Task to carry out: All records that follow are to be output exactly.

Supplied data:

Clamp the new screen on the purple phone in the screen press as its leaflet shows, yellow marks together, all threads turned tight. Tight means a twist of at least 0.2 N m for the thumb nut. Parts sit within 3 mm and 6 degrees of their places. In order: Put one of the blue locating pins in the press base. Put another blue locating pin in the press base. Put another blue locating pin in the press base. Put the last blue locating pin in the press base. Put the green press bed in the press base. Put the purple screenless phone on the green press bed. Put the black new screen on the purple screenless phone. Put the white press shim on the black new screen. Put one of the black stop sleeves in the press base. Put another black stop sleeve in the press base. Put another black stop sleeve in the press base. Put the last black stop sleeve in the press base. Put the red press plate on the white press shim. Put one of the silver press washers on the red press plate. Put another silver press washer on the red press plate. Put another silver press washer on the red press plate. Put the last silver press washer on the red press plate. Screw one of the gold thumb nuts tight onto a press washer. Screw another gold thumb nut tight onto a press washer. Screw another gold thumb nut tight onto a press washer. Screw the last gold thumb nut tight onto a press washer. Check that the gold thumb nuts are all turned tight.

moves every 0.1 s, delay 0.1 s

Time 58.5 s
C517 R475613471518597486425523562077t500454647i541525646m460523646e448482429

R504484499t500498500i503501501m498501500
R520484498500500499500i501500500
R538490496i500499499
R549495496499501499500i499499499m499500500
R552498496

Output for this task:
Clamp the new screen on the purple phone in the screen press as its leaflet shows, yellow marks together, all threads turned tight. Tight means a twist of at least 0.2 N m for the thumb nut. Parts sit within 3 mm and 6 degrees of their places. In order: Put one of the blue locating pins in the press base. Put another blue locating pin in the press base. Put another blue locating pin in the press base. Put the last blue locating pin in the press base. Put the green press bed in the press base. Put the purple screenless phone on the green press bed. Put the black new screen on the purple screenless phone. Put the white press shim on the black new screen. Put one of the black stop sleeves in the press base. Put another black stop sleeve in the press base. Put another black stop sleeve in the press base. Put the last black stop sleeve in the press base. Put the red press plate on the white press shim. Put one of the silver press washers on the red press plate. Put another silver press washer on the red press plate. Put another silver press washer on the red press plate. Put the last silver press washer on the red press plate. Screw one of the gold thumb nuts tight onto a press washer. Screw another gold thumb nut tight onto a press washer. Screw another gold thumb nut tight onto a press washer. Screw the last gold thumb nut tight onto a press washer. Check that the gold thumb nuts are all turned tight.

moves every 0.1 s, delay 0.1 s

Time 58.5 s
C517 R475613471518597486425523562077t500454647i541525646m460523646e448482429

R504484499t500498500i503501501m498501500
R520484498500500499500i501500500
R538490496i500499499
R549495496499501499500i499499499m499500500
R552498496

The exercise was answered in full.